The Parties hereto acknowledge that, in the course of performing their obligations under this Agreement, certain Confidential Information of the Parties may be disclosed to it, and agrees that they will not, except as otherwise specifically contemplated by this Agreement, disclose to any person or entity or use for its own benefit any such Confidential Information. "Confidential Information" means all information concerning or related to the business, operations, financial condition or prospects of the Parties, regardless of the form in which such information appears and whether or not such information has been reduced to tangible form, and specifically includes: (i) all information regarding the officers, directors, employees, equity holders, content providers, suppliers, distributors, sales representatives and Licensees of the Parties, in each case whether present or prospective; (ii) all inventions, discoveries, trade secrets, processes, techniques, methods, formulae, ideas and know-how of the Parties; and (iii) all financial statements, audit reports, budgets and business plans or forecasts of the Parties.
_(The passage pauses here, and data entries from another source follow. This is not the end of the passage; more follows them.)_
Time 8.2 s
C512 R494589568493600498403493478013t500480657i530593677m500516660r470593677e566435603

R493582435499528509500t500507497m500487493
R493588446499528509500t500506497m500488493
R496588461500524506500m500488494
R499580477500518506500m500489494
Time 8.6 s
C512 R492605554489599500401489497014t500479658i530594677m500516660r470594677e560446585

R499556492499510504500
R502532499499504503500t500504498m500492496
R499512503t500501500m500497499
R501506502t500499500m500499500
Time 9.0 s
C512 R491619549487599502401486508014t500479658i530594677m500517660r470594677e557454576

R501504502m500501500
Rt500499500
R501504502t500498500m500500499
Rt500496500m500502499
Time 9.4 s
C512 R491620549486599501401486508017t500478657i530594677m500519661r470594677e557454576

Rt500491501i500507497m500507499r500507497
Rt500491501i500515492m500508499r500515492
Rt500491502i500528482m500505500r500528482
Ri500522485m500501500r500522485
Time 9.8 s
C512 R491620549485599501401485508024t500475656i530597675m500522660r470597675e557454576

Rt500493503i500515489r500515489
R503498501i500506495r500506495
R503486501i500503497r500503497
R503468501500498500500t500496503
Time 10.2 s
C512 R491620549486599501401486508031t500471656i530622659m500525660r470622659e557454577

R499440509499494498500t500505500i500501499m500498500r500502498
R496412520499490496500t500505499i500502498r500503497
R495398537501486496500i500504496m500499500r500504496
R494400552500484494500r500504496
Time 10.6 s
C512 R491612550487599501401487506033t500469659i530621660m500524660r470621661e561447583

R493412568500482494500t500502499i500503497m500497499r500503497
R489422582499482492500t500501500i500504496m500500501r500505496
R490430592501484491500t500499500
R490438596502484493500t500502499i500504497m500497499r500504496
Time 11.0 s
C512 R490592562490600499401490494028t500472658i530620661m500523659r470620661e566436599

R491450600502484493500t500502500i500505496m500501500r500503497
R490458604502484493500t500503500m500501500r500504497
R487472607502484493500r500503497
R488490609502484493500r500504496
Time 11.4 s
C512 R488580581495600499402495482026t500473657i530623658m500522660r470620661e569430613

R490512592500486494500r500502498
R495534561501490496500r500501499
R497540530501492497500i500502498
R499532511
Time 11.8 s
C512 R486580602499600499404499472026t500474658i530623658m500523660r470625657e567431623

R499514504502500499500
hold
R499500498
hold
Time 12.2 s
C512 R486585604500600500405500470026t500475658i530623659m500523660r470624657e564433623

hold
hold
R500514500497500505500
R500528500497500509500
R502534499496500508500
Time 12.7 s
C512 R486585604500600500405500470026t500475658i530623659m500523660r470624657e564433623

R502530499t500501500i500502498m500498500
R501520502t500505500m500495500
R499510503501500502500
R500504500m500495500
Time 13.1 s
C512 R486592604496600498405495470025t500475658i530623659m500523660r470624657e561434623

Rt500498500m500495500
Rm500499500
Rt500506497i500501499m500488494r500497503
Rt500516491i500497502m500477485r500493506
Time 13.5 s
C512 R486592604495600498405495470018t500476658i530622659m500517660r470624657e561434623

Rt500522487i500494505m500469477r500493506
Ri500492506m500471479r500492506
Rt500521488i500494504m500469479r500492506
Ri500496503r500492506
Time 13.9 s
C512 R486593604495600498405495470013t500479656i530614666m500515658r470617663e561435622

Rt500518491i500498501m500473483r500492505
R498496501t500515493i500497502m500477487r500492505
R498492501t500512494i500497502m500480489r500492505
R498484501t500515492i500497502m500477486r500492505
Confidential Information does not include information which is or becomes generally known to the public through sources other than the Parties, or information which the Parties lawfully obtain from a source other than the Parties, so long as such source has no obligation of confidentiality to the Parties, or any information needed to provide said services as are required by the parties pursuant to this Agreement.

Each party acknowledges that the other would be irreparably damaged if either does not perform any of the provisions of this Section in accordance with the specific terms. Accordingly, each party is entitled to an injunction or injunctions to prevent breaches of this Section by the other party and has the right to specifically enforce this Section against the other party in addition to any other remedy to which it may be entitled at law or in equity. If any court determines that the restraints provided in this Section are too broad as to time or subject matter, these may be reduced to whatever extent the court deems reasonable and appropriate, and the covenants contained in this Section will be enforced as to such reduced time or subject matter. The obligations of each of the parties under this Section will survive any termination of this Agreement for a period of two (2) years but shall end as provided herein.

MODIFICATIONS: Agreement may not be released, discharged, or modified by the Merchant except by an instrument in writing signed by both parties. PushSave may amend and modify this Agreement by updating it here at pushsave.com help center labeled Merchant Terms and Conditions.

NOTICES. All notices required or permitted to be given by one party to the other under this Agreement will be sufficient if sent by certified mail, return receipt requested or by email with acknowledgment of receipt by response from the receiving party.